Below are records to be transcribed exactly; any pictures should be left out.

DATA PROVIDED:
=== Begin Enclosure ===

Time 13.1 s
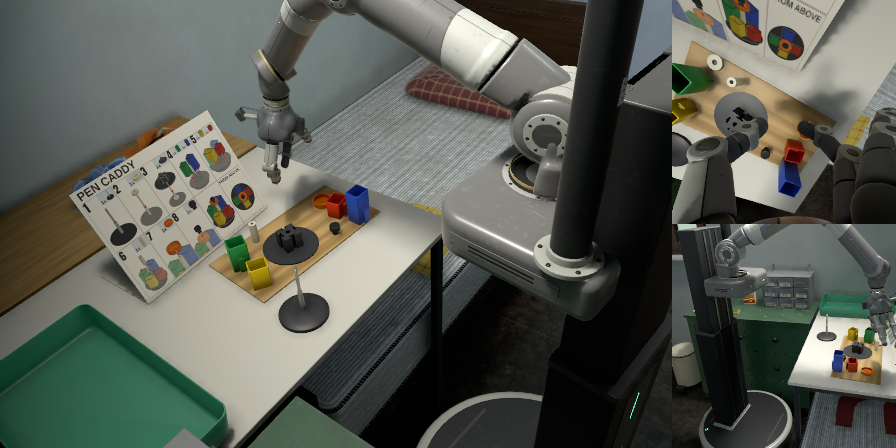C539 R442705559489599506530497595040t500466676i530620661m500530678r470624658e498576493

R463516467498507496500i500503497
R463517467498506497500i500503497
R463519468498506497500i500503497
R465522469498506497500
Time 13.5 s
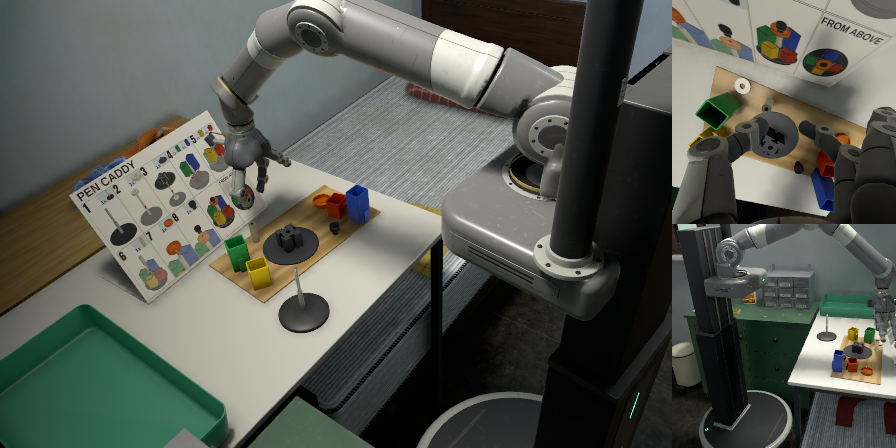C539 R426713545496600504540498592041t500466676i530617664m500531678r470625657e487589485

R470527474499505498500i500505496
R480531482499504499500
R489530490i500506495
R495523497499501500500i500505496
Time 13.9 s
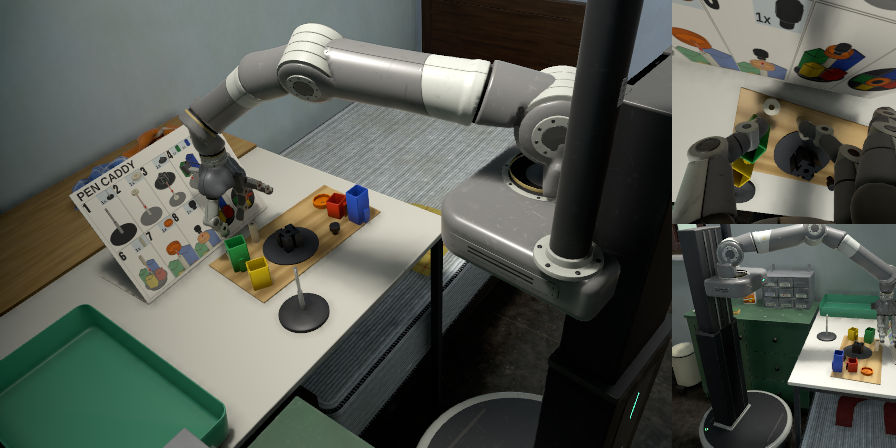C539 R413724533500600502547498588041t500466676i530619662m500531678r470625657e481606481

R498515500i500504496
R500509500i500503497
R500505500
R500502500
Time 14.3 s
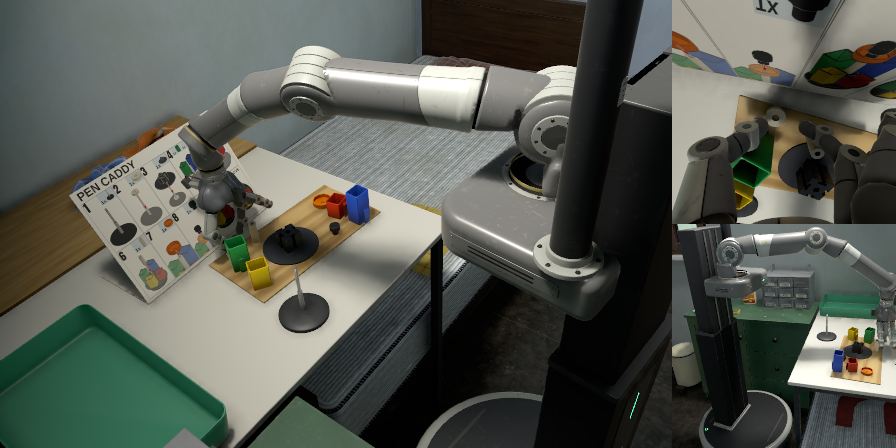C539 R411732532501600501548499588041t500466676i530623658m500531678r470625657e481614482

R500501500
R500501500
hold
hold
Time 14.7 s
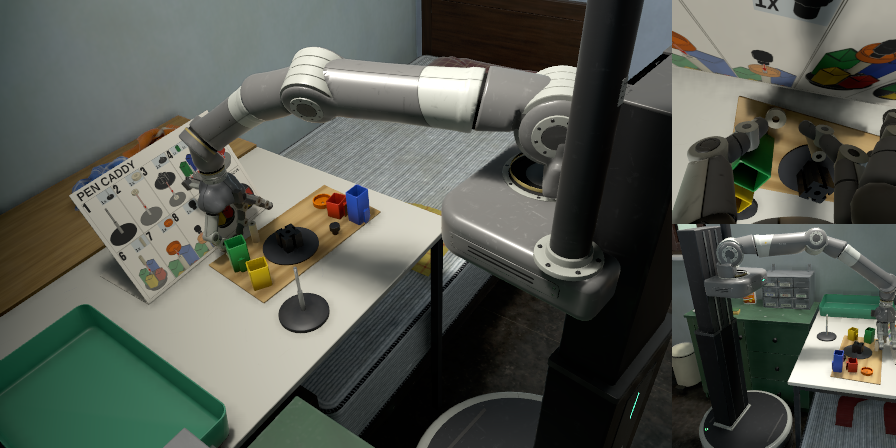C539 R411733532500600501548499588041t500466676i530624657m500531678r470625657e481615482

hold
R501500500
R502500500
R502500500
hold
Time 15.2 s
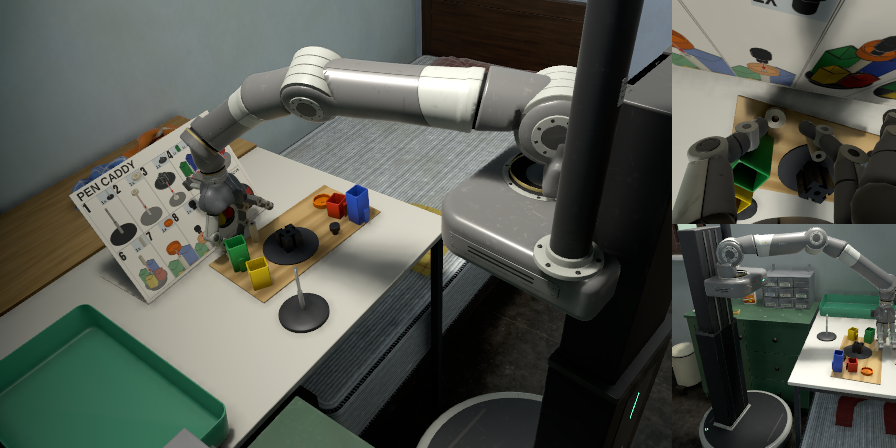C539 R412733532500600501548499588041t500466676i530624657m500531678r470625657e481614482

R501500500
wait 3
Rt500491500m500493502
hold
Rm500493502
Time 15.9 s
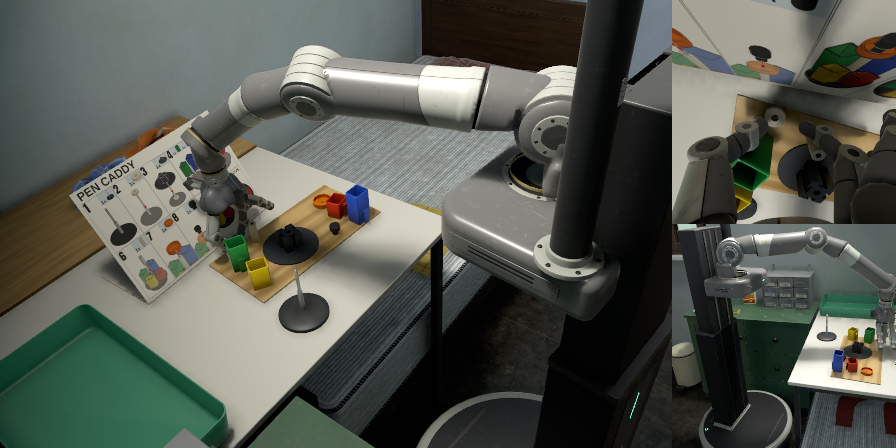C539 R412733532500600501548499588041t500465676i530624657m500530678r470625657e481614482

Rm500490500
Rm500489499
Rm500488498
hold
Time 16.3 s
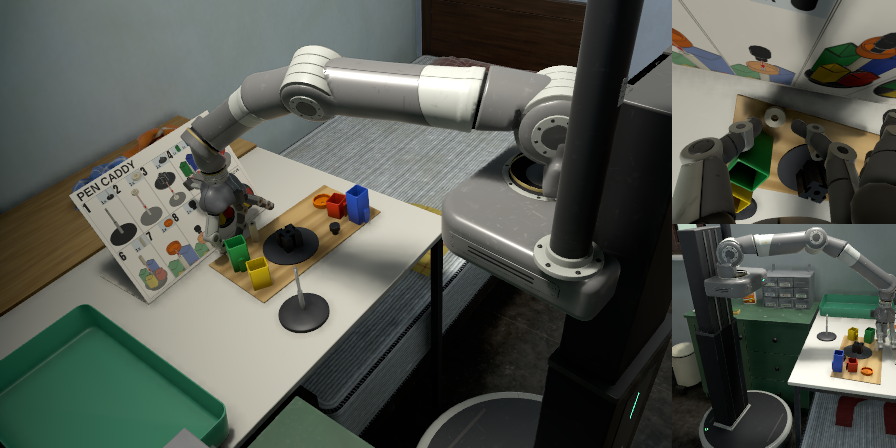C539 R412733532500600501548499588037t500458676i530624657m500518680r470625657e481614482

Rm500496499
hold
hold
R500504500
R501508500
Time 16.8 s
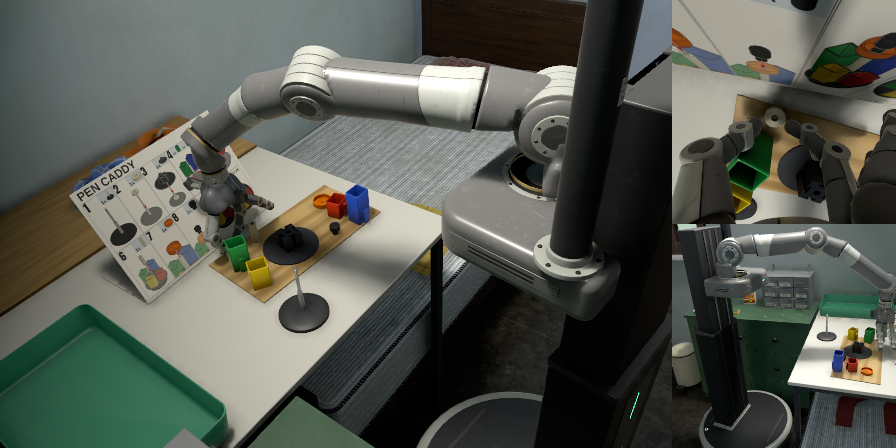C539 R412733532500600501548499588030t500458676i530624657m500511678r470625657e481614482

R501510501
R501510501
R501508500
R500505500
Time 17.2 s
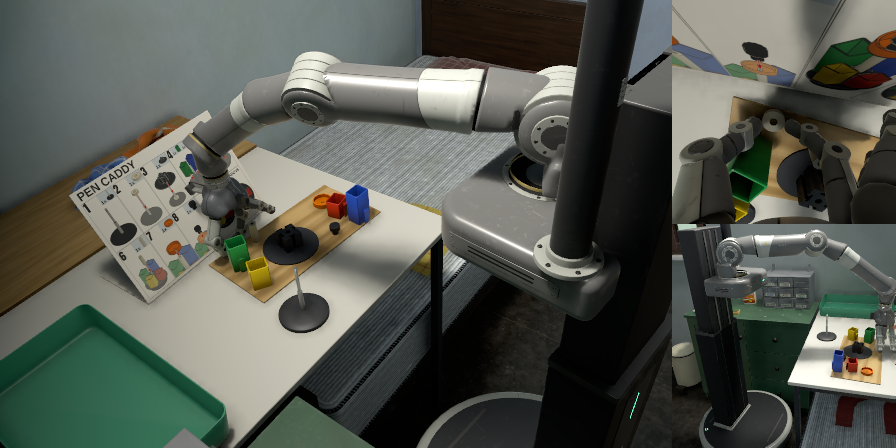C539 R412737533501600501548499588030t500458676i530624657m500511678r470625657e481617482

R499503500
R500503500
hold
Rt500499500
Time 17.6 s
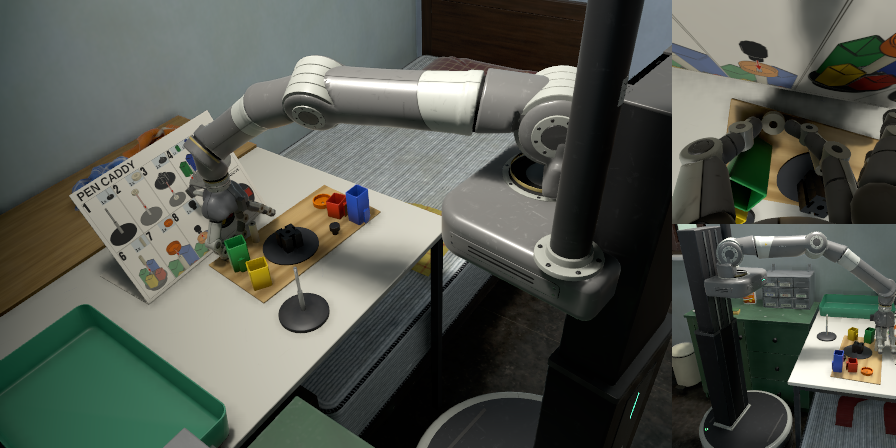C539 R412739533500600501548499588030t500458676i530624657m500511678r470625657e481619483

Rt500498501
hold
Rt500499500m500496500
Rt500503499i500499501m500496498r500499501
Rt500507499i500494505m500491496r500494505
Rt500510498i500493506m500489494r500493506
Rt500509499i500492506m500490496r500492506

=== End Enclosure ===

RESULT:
Time 13.1 s
C539 R442705559489599506530497595040t500466676i530620661m500530678r470624658e498576493

R463516467498507496500i500503497
R463517467498506497500i500503497
R463519468498506497500i500503497
R465522469498506497500
Time 13.5 s
C539 R426713545496600504540498592041t500466676i530617664m500531678r470625657e487589485

R470527474499505498500i500505496
R480531482499504499500
R489530490i500506495
R495523497499501500500i500505496
Time 13.9 s
C539 R413724533500600502547498588041t500466676i530619662m500531678r470625657e481606481

R498515500i500504496
R500509500i500503497
R500505500
R500502500
Time 14.3 s
C539 R411732532501600501548499588041t500466676i530623658m500531678r470625657e481614482

R500501500
R500501500
hold
hold
Time 14.7 s
C539 R411733532500600501548499588041t500466676i530624657m500531678r470625657e481615482

hold
R501500500
R502500500
R502500500
hold
Time 15.2 s
C539 R412733532500600501548499588041t500466676i530624657m500531678r470625657e481614482

R501500500
wait 3
Rt500491500m500493502
hold
Rm500493502
Time 15.9 s
C539 R412733532500600501548499588041t500465676i530624657m500530678r470625657e481614482

Rm500490500
Rm500489499
Rm500488498
hold
Time 16.3 s
C539 R412733532500600501548499588037t500458676i530624657m500518680r470625657e481614482

Rm500496499
hold
hold
R500504500
R501508500
Time 16.8 s
C539 R412733532500600501548499588030t500458676i530624657m500511678r470625657e481614482

R501510501
R501510501
R501508500
R500505500
Time 17.2 s
C539 R412737533501600501548499588030t500458676i530624657m500511678r470625657e481617482

R499503500
R500503500
hold
Rt500499500
Time 17.6 s
C539 R412739533500600501548499588030t500458676i530624657m500511678r470625657e481619483

Rt500498501
hold
Rt500499500m500496500
Rt500503499i500499501m500496498r500499501
Rt500507499i500494505m500491496r500494505
Rt500510498i500493506m500489494r500493506
Rt500509499i500492506m500490496r500492506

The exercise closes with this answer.